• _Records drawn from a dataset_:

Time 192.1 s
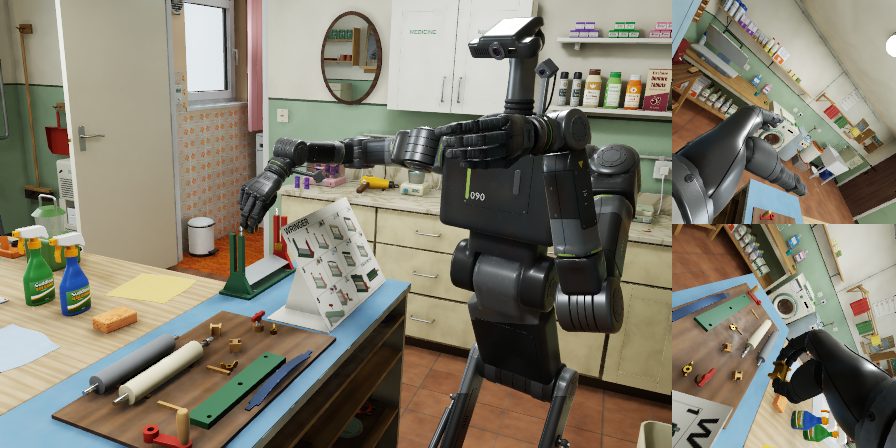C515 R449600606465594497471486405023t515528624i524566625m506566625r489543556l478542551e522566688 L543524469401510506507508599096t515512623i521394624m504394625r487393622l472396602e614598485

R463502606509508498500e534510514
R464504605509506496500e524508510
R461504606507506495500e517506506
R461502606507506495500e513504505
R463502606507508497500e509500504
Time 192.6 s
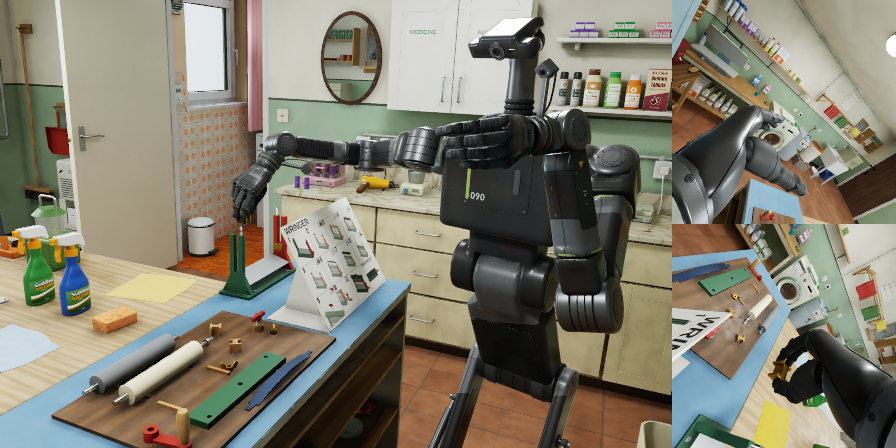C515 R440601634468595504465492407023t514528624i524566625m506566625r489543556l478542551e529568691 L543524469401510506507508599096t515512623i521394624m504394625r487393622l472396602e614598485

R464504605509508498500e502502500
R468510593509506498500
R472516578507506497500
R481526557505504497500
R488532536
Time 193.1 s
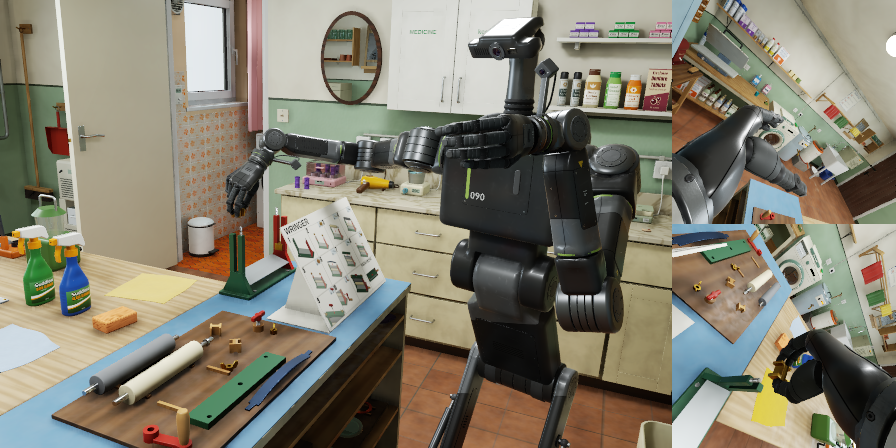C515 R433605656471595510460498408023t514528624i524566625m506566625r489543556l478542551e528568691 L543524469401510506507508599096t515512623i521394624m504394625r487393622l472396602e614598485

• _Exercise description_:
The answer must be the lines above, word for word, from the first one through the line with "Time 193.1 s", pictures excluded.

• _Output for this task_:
Time 192.1 s
C515 R449600606465594497471486405023t515528624i524566625m506566625r489543556l478542551e522566688 L543524469401510506507508599096t515512623i521394624m504394625r487393622l472396602e614598485

R463502606509508498500e534510514
R464504605509506496500e524508510
R461504606507506495500e517506506
R461502606507506495500e513504505
R463502606507508497500e509500504
Time 192.6 s
C515 R440601634468595504465492407023t514528624i524566625m506566625r489543556l478542551e529568691 L543524469401510506507508599096t515512623i521394624m504394625r487393622l472396602e614598485

R464504605509508498500e502502500
R468510593509506498500
R472516578507506497500
R481526557505504497500
R488532536
Time 193.1 s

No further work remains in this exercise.